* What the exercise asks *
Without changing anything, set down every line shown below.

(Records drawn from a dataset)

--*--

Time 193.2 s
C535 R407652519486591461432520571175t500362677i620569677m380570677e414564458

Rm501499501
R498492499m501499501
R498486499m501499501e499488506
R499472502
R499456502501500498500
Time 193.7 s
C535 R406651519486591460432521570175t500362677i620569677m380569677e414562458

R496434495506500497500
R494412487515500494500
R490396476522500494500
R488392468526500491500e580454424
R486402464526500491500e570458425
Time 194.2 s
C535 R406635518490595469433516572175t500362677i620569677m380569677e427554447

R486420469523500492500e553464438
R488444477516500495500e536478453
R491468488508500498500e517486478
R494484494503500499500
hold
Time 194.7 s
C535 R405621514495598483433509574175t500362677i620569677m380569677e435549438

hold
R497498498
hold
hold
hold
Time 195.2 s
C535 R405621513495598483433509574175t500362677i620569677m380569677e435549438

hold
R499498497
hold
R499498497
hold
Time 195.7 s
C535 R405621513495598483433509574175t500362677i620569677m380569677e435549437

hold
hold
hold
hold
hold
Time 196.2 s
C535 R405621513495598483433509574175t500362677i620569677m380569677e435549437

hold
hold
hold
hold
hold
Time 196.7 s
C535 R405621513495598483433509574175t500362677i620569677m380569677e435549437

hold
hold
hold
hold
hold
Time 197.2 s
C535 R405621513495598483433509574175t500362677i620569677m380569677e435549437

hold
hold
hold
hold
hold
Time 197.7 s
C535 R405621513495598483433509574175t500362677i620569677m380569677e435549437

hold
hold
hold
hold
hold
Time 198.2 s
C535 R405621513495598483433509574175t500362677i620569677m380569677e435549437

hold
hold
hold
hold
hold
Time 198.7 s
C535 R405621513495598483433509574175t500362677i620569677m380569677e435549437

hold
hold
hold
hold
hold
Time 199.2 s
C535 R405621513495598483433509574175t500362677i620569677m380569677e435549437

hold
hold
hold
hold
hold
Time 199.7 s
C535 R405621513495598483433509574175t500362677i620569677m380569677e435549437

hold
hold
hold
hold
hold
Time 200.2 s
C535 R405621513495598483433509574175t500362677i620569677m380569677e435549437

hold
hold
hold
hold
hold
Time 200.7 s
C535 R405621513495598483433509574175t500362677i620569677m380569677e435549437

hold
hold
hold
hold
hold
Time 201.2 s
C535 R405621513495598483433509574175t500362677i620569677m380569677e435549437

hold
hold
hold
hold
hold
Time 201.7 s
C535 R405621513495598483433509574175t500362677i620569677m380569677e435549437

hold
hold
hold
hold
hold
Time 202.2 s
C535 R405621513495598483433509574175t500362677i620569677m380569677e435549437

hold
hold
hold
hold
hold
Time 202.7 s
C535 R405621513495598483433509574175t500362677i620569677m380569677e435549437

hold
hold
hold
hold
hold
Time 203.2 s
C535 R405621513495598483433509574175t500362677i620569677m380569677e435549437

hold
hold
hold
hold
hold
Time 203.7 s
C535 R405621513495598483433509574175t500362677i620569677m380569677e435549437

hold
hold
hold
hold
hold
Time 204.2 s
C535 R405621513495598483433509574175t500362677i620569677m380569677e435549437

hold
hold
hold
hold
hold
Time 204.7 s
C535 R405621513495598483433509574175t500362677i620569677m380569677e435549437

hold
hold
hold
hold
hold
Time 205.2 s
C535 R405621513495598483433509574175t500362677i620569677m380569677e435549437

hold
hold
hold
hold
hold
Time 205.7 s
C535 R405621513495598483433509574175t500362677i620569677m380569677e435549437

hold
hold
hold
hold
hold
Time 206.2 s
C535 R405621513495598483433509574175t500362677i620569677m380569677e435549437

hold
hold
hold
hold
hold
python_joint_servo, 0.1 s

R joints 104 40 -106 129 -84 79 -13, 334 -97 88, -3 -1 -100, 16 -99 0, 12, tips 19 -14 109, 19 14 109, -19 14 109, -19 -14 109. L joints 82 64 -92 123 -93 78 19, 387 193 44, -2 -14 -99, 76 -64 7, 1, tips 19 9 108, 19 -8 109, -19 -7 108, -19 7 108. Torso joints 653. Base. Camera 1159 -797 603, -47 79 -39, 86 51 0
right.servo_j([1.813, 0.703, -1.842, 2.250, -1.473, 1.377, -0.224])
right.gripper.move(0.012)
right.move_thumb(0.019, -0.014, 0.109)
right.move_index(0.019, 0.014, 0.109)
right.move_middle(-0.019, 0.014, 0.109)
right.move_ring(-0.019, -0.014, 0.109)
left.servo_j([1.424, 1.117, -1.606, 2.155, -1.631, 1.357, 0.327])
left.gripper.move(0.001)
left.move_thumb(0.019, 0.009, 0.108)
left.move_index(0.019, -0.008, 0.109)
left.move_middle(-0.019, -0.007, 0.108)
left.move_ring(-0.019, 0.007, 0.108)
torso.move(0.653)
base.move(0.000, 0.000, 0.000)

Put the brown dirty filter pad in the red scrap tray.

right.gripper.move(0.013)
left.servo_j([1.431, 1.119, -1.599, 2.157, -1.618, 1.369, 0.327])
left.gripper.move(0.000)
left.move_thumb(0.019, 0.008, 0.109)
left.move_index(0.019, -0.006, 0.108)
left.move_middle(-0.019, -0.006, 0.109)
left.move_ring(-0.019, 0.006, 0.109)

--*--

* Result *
Time 193.2 s
C535 R407652519486591461432520571175t500362677i620569677m380570677e414564458

Rm501499501
R498492499m501499501
R498486499m501499501e499488506
R499472502
R499456502501500498500
Time 193.7 s
C535 R406651519486591460432521570175t500362677i620569677m380569677e414562458

R496434495506500497500
R494412487515500494500
R490396476522500494500
R488392468526500491500e580454424
R486402464526500491500e570458425
Time 194.2 s
C535 R406635518490595469433516572175t500362677i620569677m380569677e427554447

R486420469523500492500e553464438
R488444477516500495500e536478453
R491468488508500498500e517486478
R494484494503500499500
hold
Time 194.7 s
C535 R405621514495598483433509574175t500362677i620569677m380569677e435549438

hold
R497498498
hold
hold
hold
Time 195.2 s
C535 R405621513495598483433509574175t500362677i620569677m380569677e435549438

hold
R499498497
hold
R499498497
hold
Time 195.7 s
C535 R405621513495598483433509574175t500362677i620569677m380569677e435549437

hold
hold
hold
hold
hold
Time 196.2 s
C535 R405621513495598483433509574175t500362677i620569677m380569677e435549437

hold
hold
hold
hold
hold
Time 196.7 s
C535 R405621513495598483433509574175t500362677i620569677m380569677e435549437

hold
hold
hold
hold
hold
Time 197.2 s
C535 R405621513495598483433509574175t500362677i620569677m380569677e435549437

hold
hold
hold
hold
hold
Time 197.7 s
C535 R405621513495598483433509574175t500362677i620569677m380569677e435549437

hold
hold
hold
hold
hold
Time 198.2 s
C535 R405621513495598483433509574175t500362677i620569677m380569677e435549437

hold
hold
hold
hold
hold
Time 198.7 s
C535 R405621513495598483433509574175t500362677i620569677m380569677e435549437

hold
hold
hold
hold
hold
Time 199.2 s
C535 R405621513495598483433509574175t500362677i620569677m380569677e435549437

hold
hold
hold
hold
hold
Time 199.7 s
C535 R405621513495598483433509574175t500362677i620569677m380569677e435549437

hold
hold
hold
hold
hold
Time 200.2 s
C535 R405621513495598483433509574175t500362677i620569677m380569677e435549437

hold
hold
hold
hold
hold
Time 200.7 s
C535 R405621513495598483433509574175t500362677i620569677m380569677e435549437

hold
hold
hold
hold
hold
Time 201.2 s
C535 R405621513495598483433509574175t500362677i620569677m380569677e435549437

hold
hold
hold
hold
hold
Time 201.7 s
C535 R405621513495598483433509574175t500362677i620569677m380569677e435549437

hold
hold
hold
hold
hold
Time 202.2 s
C535 R405621513495598483433509574175t500362677i620569677m380569677e435549437

hold
hold
hold
hold
hold
Time 202.7 s
C535 R405621513495598483433509574175t500362677i620569677m380569677e435549437

hold
hold
hold
hold
hold
Time 203.2 s
C535 R405621513495598483433509574175t500362677i620569677m380569677e435549437

hold
hold
hold
hold
hold
Time 203.7 s
C535 R405621513495598483433509574175t500362677i620569677m380569677e435549437

hold
hold
hold
hold
hold
Time 204.2 s
C535 R405621513495598483433509574175t500362677i620569677m380569677e435549437

hold
hold
hold
hold
hold
Time 204.7 s
C535 R405621513495598483433509574175t500362677i620569677m380569677e435549437

hold
hold
hold
hold
hold
Time 205.2 s
C535 R405621513495598483433509574175t500362677i620569677m380569677e435549437

hold
hold
hold
hold
hold
Time 205.7 s
C535 R405621513495598483433509574175t500362677i620569677m380569677e435549437

hold
hold
hold
hold
hold
Time 206.2 s
C535 R405621513495598483433509574175t500362677i620569677m380569677e435549437

hold
hold
hold
hold
hold
python_joint_servo, 0.1 s

R joints 104 40 -106 129 -84 79 -13, 334 -97 88, -3 -1 -100, 16 -99 0, 12, tips 19 -14 109, 19 14 109, -19 14 109, -19 -14 109. L joints 82 64 -92 123 -93 78 19, 387 193 44, -2 -14 -99, 76 -64 7, 1, tips 19 9 108, 19 -8 109, -19 -7 108, -19 7 108. Torso joints 653. Base. Camera 1159 -797 603, -47 79 -39, 86 51 0
right.servo_j([1.813, 0.703, -1.842, 2.250, -1.473, 1.377, -0.224])
right.gripper.move(0.012)
right.move_thumb(0.019, -0.014, 0.109)
right.move_index(0.019, 0.014, 0.109)
right.move_middle(-0.019, 0.014, 0.109)
right.move_ring(-0.019, -0.014, 0.109)
left.servo_j([1.424, 1.117, -1.606, 2.155, -1.631, 1.357, 0.327])
left.gripper.move(0.001)
left.move_thumb(0.019, 0.009, 0.108)
left.move_index(0.019, -0.008, 0.109)
left.move_middle(-0.019, -0.007, 0.108)
left.move_ring(-0.019, 0.007, 0.108)
torso.move(0.653)
base.move(0.000, 0.000, 0.000)

Put the brown dirty filter pad in the red scrap tray.

right.gripper.move(0.013)
left.servo_j([1.431, 1.119, -1.599, 2.157, -1.618, 1.369, 0.327])
left.gripper.move(0.000)
left.move_thumb(0.019, 0.008, 0.109)
left.move_index(0.019, -0.006, 0.108)
left.move_middle(-0.019, -0.006, 0.109)
left.move_ring(-0.019, 0.006, 0.109)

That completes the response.